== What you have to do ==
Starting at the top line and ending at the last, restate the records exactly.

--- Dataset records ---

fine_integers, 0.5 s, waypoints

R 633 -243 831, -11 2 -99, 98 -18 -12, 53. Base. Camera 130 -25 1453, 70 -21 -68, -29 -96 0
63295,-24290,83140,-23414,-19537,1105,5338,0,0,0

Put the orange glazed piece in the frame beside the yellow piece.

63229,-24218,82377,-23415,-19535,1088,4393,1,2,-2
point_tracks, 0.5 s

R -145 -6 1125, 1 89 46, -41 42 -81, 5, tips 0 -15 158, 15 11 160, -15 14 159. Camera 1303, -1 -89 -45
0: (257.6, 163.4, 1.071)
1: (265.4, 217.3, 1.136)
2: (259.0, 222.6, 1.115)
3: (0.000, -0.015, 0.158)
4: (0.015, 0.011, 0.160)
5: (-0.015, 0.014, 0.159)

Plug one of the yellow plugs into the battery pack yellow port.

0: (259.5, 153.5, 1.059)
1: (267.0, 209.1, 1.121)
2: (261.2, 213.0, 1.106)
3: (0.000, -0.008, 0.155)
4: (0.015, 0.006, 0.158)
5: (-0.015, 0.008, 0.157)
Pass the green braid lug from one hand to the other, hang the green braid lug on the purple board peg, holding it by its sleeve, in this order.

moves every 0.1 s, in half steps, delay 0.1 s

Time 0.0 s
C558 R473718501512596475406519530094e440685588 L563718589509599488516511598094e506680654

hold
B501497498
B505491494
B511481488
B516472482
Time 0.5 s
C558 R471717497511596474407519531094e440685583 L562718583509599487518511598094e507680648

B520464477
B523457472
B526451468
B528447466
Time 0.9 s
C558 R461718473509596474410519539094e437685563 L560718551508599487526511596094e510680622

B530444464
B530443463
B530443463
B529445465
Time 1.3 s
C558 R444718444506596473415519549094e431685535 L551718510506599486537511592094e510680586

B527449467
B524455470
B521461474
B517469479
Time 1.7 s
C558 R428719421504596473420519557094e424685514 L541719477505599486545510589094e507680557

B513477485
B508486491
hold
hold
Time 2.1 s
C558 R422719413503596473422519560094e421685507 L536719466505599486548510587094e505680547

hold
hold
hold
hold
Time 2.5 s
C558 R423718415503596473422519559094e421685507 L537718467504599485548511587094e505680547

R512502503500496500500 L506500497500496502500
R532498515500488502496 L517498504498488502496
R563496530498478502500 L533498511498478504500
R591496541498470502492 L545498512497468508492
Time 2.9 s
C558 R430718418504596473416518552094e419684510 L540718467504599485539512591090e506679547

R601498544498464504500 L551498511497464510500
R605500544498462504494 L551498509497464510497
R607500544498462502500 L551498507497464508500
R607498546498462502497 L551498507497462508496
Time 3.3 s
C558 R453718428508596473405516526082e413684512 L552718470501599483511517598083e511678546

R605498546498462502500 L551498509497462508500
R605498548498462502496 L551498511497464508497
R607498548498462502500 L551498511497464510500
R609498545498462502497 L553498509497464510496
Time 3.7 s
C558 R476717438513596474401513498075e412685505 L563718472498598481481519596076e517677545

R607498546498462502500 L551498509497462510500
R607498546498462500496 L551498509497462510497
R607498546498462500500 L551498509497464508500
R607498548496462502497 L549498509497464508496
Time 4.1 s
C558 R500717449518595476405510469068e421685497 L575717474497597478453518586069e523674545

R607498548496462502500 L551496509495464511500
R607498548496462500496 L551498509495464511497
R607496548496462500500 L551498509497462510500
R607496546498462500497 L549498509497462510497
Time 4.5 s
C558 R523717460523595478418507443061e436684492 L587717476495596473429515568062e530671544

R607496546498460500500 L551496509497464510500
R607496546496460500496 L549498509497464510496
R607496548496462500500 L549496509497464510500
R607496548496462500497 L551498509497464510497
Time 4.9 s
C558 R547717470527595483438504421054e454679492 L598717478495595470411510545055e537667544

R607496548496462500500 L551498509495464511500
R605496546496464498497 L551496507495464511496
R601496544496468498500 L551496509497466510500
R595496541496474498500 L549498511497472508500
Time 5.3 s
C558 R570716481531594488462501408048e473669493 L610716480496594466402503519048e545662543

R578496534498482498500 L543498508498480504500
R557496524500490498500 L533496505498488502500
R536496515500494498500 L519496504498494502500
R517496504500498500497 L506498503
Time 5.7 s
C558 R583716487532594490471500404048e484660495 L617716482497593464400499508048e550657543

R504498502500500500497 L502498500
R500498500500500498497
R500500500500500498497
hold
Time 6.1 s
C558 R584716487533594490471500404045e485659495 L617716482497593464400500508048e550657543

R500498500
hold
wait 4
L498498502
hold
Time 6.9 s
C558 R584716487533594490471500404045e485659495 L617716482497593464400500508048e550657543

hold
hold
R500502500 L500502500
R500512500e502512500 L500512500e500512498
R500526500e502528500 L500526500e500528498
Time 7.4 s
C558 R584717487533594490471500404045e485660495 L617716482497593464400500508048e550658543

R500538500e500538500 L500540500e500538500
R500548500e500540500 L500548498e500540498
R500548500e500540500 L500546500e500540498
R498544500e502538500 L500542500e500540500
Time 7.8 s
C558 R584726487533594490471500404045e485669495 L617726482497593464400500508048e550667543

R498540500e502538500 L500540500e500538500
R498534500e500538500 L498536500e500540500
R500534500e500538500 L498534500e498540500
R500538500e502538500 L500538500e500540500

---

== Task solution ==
fine_integers, 0.5 s, waypoints

R 633 -243 831, -11 2 -99, 98 -18 -12, 53. Base. Camera 130 -25 1453, 70 -21 -68, -29 -96 0
63295,-24290,83140,-23414,-19537,1105,5338,0,0,0

Put the orange glazed piece in the frame beside the yellow piece.

63229,-24218,82377,-23415,-19535,1088,4393,1,2,-2
point_tracks, 0.5 s

R -145 -6 1125, 1 89 46, -41 42 -81, 5, tips 0 -15 158, 15 11 160, -15 14 159. Camera 1303, -1 -89 -45
0: (257.6, 163.4, 1.071)
1: (265.4, 217.3, 1.136)
2: (259.0, 222.6, 1.115)
3: (0.000, -0.015, 0.158)
4: (0.015, 0.011, 0.160)
5: (-0.015, 0.014, 0.159)

Plug one of the yellow plugs into the battery pack yellow port.

0: (259.5, 153.5, 1.059)
1: (267.0, 209.1, 1.121)
2: (261.2, 213.0, 1.106)
3: (0.000, -0.008, 0.155)
4: (0.015, 0.006, 0.158)
5: (-0.015, 0.008, 0.157)
Pass the green braid lug from one hand to the other, hang the green braid lug on the purple board peg, holding it by its sleeve, in this order.

moves every 0.1 s, in half steps, delay 0.1 s

Time 0.0 s
C558 R473718501512596475406519530094e440685588 L563718589509599488516511598094e506680654

hold
B501497498
B505491494
B511481488
B516472482
Time 0.5 s
C558 R471717497511596474407519531094e440685583 L562718583509599487518511598094e507680648

B520464477
B523457472
B526451468
B528447466
Time 0.9 s
C558 R461718473509596474410519539094e437685563 L560718551508599487526511596094e510680622

B530444464
B530443463
B530443463
B529445465
Time 1.3 s
C558 R444718444506596473415519549094e431685535 L551718510506599486537511592094e510680586

B527449467
B524455470
B521461474
B517469479
Time 1.7 s
C558 R428719421504596473420519557094e424685514 L541719477505599486545510589094e507680557

B513477485
B508486491
hold
hold
Time 2.1 s
C558 R422719413503596473422519560094e421685507 L536719466505599486548510587094e505680547

hold
hold
hold
hold
Time 2.5 s
C558 R423718415503596473422519559094e421685507 L537718467504599485548511587094e505680547

R512502503500496500500 L506500497500496502500
R532498515500488502496 L517498504498488502496
R563496530498478502500 L533498511498478504500
R591496541498470502492 L545498512497468508492
Time 2.9 s
C558 R430718418504596473416518552094e419684510 L540718467504599485539512591090e506679547

R601498544498464504500 L551498511497464510500
R605500544498462504494 L551498509497464510497
R607500544498462502500 L551498507497464508500
R607498546498462502497 L551498507497462508496
Time 3.3 s
C558 R453718428508596473405516526082e413684512 L552718470501599483511517598083e511678546

R605498546498462502500 L551498509497462508500
R605498548498462502496 L551498511497464508497
R607498548498462502500 L551498511497464510500
R609498545498462502497 L553498509497464510496
Time 3.7 s
C558 R476717438513596474401513498075e412685505 L563718472498598481481519596076e517677545

R607498546498462502500 L551498509497462510500
R607498546498462500496 L551498509497462510497
R607498546498462500500 L551498509497464508500
R607498548496462502497 L549498509497464508496
Time 4.1 s
C558 R500717449518595476405510469068e421685497 L575717474497597478453518586069e523674545

R607498548496462502500 L551496509495464511500
R607498548496462500496 L551498509495464511497
R607496548496462500500 L551498509497462510500
R607496546498462500497 L549498509497462510497
Time 4.5 s
C558 R523717460523595478418507443061e436684492 L587717476495596473429515568062e530671544

R607496546498460500500 L551496509497464510500
R607496546496460500496 L549498509497464510496
R607496548496462500500 L549496509497464510500
R607496548496462500497 L551498509497464510497
Time 4.9 s
C558 R547717470527595483438504421054e454679492 L598717478495595470411510545055e537667544

R607496548496462500500 L551498509495464511500
R605496546496464498497 L551496507495464511496
R601496544496468498500 L551496509497466510500
R595496541496474498500 L549498511497472508500
Time 5.3 s
C558 R570716481531594488462501408048e473669493 L610716480496594466402503519048e545662543

R578496534498482498500 L543498508498480504500
R557496524500490498500 L533496505498488502500
R536496515500494498500 L519496504498494502500
R517496504500498500497 L506498503
Time 5.7 s
C558 R583716487532594490471500404048e484660495 L617716482497593464400499508048e550657543

R504498502500500500497 L502498500
R500498500500500498497
R500500500500500498497
hold
Time 6.1 s
C558 R584716487533594490471500404045e485659495 L617716482497593464400500508048e550657543

R500498500
hold
wait 4
L498498502
hold
Time 6.9 s
C558 R584716487533594490471500404045e485659495 L617716482497593464400500508048e550657543

hold
hold
R500502500 L500502500
R500512500e502512500 L500512500e500512498
R500526500e502528500 L500526500e500528498
Time 7.4 s
C558 R584717487533594490471500404045e485660495 L617716482497593464400500508048e550658543

R500538500e500538500 L500540500e500538500
R500548500e500540500 L500548498e500540498
R500548500e500540500 L500546500e500540498
R498544500e502538500 L500542500e500540500
Time 7.8 s
C558 R584726487533594490471500404045e485669495 L617726482497593464400500508048e550667543

R498540500e502538500 L500540500e500538500
R498534500e500538500 L498536500e500540500
R500534500e500538500 L498534500e498540500
R500538500e502538500 L500538500e500540500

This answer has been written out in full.